How to best represent Constants (Enums) in the Database (INT vs VARCHAR)? - java

what is the best solution in terms of performance and "readability/good coding style" to represent a (Java) Enumeration (fixed set of constants) on the DB layer in regard to an integer (or any number datatype in general) vs a string representation.
Caveat: There are some database systems that support "Enums" directly but this would require to keept the Database Enum-Definition in sync with the Business-Layer-implementation. Furthermore this kind of datatype might not be available on all Database systems and as well might differ in the syntax => I am looking for an easy solution that is easy to mange and available on all database systems. (So my question only adresses the Number vs String representation.)
The Number representation of a constants seems to me very efficient to store (for example consumes only two bytes as integer) and is most likely very fast in terms of indexing, but hard to read ("0" vs. "1" etc)..
The String representation is more readable (storing "enabled" and "disabled" compared to a "0" and "1" ), but consumes much mor storage space and is most likely also slower in regard to indexing.
My questions is, did I miss some important aspects? What would you suggest to use for an enum representation on the Database layer.
Thank you very much!

In most cases, I prefer to use a short alphanumeric code, and then have a lookup table with the expanded text. When necessary I build the enum table in the program dynamically from the database table.
For example, suppose we have a field that is supposed to contain, say, transaction type, and the possible values are Sale, Return, Service, and Layaway. I'd create a transaction type table with code and description, make the codes maybe "SA", "RE", "SV", and "LY", and use the code field as the primary key. Then in each transaction record I'd post that code. This takes less space than an integer key in the record itself and in the index. Exactly how it is processed depends on the database engine but it shouldn't be dramatically less efficient than an integer key. And because it's mnemonic it's very easy to use. You can dump a record and easily see what the values are and likely remember which is which. You can display the codes without translation in user output and the users can make sense of them. Indeed, this can give you a performance gain over integer keys: In many cases the abbreviation is good for the users -- they often want abbreviations to keep displays compact and avoid scrolling -- so you don't need to join on the transaction table to get a translation.
I would definitely NOT store a long text value in every record. Like in this example, I would not want to dispense with the transaction table and store "Layaway". Not only is this inefficient, but it is quite possible that someday the users will say that they want it changed to "Layaway sale", or even some subtle difference like "Lay-away". Then you not only have to update every record in the database, but you have to search through the program for every place this text occurs and change it. Also, the longer the text, the more likely that somewhere along the line a programmer will mis-spell it and create obscure bugs.
Also, having a transaction type table provides a convenient place to store additional information about the transaction type. Never ever ever write code that says "if whatevercode='A' or whatevercode='C' or whatevercode='X' then ..." Whatever it is that makes those three codes somehow different from all other codes, put a field for it in the transaction table and test that field. If you say, "Well, those are all the tax-related codes" or whatever, then fine, create a field called "tax_related" and set it to true or false for each code value as appropriate. Otherwise when someone creates a new transaction type, they have to look through all those if/or lists and figure out which ones this type should be added to and which it shouldn't. I've read plenty of baffling programs where I had to figure out why some logic applied to these three code values but not others, and when you think a fourth value ought to be included in the list, it's very hard to tell whether it is missing because it is really different in some way, or if the programmer made a mistake.
The only type I don't create the translation table is when the list is very short, there is no additional data to keep, and it is clear from the nature of the universe that it is unlikely to ever change so the values can be safely hard-coded. Like true/false or positive/negative/zero or male/female. (And hey, even that last one, obvious as it seems, there are people insisting we now include "transgendered" and the like.)
Some people dogmatically insist that every table have an auto-generated sequential integer key. Such keys are an excellent choice in many cases, but for code lists, I prefer the short alpha key for the reasons stated above.
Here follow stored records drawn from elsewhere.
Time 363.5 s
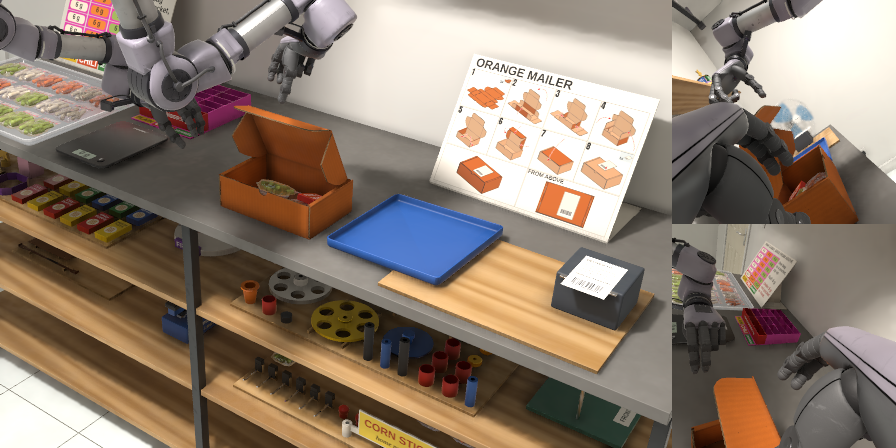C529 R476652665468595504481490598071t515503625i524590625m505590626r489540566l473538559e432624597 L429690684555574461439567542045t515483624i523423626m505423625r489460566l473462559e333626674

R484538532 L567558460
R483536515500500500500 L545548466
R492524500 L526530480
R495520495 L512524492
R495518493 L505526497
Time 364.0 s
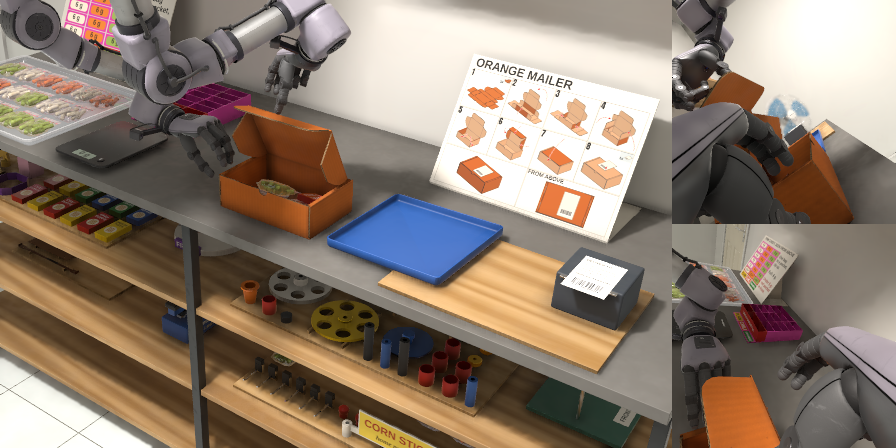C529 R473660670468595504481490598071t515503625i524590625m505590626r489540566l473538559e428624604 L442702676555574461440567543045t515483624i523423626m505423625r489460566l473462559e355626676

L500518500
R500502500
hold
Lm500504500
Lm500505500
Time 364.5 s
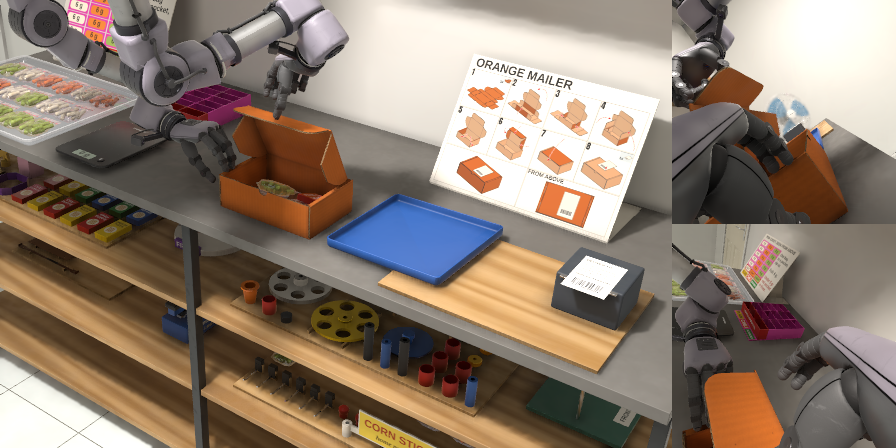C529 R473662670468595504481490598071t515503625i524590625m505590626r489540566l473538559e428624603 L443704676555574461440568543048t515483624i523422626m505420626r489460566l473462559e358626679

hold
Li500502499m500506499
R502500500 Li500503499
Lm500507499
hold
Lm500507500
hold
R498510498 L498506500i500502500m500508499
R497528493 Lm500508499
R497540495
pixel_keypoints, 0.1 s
I would store the string representation, as this is easy to correlate back to the enum and much more stable. Using ordinal() would be bad because it can change if you add a new enum to the middle of the series, so you would have to implement your own numbering system.
In terms of performance, it all depends on what the enums would be used for, but it is most likely a premature optimization to develop a whole separate representation with conversion rather than just use the natural String representation.

Related

Database performance for filter by integer or boolean?
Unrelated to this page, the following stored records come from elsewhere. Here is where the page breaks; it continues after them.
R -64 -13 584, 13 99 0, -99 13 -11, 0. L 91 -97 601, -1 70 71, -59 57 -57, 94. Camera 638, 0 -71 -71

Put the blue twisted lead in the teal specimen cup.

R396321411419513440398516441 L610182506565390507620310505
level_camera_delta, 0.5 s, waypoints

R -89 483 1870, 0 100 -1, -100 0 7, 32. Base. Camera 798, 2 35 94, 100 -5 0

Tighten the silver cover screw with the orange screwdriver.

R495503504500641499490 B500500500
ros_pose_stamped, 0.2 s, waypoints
I will be having a database table with a few million entries, eg products of an online shop.
If one is out of stock, I want to mark it somehow, and I want to exclude it from any findAll() sql fetches.
Therefore I though one of the following options:
each product already has an integer count of availability. I anyhow have to set that = 0. select * from products where availcount > 0
or I could introduce a boolean available = 'true' field that I set to false if out of stock, and the query would then be ...where available = 'true'
Question: will this make any difference? Are there reasons one of these options should be preferred?
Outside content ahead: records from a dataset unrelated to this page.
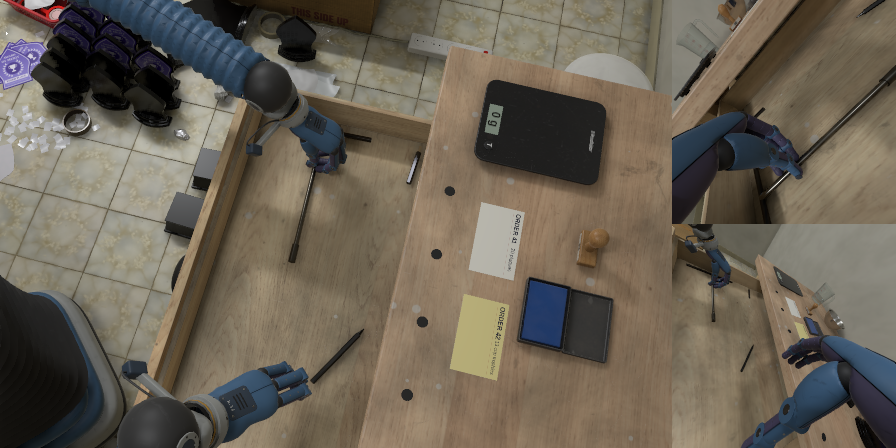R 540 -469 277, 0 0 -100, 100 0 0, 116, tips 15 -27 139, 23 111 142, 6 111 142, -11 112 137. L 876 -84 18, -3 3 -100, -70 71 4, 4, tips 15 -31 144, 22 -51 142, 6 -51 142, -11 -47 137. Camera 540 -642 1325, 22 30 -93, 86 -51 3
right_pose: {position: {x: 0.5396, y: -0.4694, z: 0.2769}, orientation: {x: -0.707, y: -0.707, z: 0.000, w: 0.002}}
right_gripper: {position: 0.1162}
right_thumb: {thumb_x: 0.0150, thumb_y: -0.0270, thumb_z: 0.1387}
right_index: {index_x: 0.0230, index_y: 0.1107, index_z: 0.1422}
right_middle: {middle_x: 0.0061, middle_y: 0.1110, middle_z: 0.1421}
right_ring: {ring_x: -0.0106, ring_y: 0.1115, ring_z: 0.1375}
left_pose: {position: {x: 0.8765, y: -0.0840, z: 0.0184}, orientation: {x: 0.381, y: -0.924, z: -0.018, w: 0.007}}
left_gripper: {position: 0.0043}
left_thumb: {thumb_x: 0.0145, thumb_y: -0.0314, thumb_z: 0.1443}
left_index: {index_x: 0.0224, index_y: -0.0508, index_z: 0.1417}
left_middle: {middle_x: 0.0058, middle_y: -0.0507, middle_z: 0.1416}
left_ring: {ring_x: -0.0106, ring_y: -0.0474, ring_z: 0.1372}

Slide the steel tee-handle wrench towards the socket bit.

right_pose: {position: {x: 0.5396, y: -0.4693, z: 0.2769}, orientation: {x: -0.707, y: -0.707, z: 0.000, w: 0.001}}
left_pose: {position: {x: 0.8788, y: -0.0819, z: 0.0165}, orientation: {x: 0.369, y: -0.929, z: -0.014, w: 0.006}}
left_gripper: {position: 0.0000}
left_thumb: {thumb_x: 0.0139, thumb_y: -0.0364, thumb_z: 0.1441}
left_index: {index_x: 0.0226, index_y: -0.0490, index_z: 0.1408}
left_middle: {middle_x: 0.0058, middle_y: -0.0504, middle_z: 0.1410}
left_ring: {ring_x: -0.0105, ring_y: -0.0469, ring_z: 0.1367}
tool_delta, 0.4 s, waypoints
I would stick with the stock levels (int availcount). Bit fields are typically very difficult to index, unless there is a massive skew in the data such that there are of the order of 1% or less products out of stock (and since you will likely be searching for in-stock products only, any index on the flag will be unused).
Since it seems you already store the actual stock level in any event, not storing available in stock indicator will save you headaches on trying to keep the two columns in synch.
Finally, many RDBMS's allow you to add COMPUTED columns (or failing which, add the available indicator to a VIEW), which will allow you the logical derivation of available indicator from the actual availcount, without any storage overhead.
Edit
As per the comments below, note that an index on availcount (for queries WHERE availcount = 0 and availcount > 0) will be equally un-SARGable as an index on a bit field, although an index may not be needed if the products are generally searched by other criteria.
In addition to deriving is available in stock ? in the database, this determination can also be taken in code, e.g. an additional bool isAvailable() { return availcount > 0 ;} method on your entity class.

If you already have the availcount column anyway, there is no reason to add a new one, your availcount > 0 will do.
If you do not need the count for other reasons, and are just trying to decide between having a count or a boolean, consider how hard it is going to be to update that column rather than filtering.
If you only have a boolean, you'll only need to touch when the product goes out of stock (or comes back in). Having a count is more complex: you'd need to update it every time a sale is made or the item is restocked. This is more complicated, has possible performance implications, and a bunch or corner cases to care about. So, unless you need the count for other purposes, it's, probably, a better idea to stick with the boolean.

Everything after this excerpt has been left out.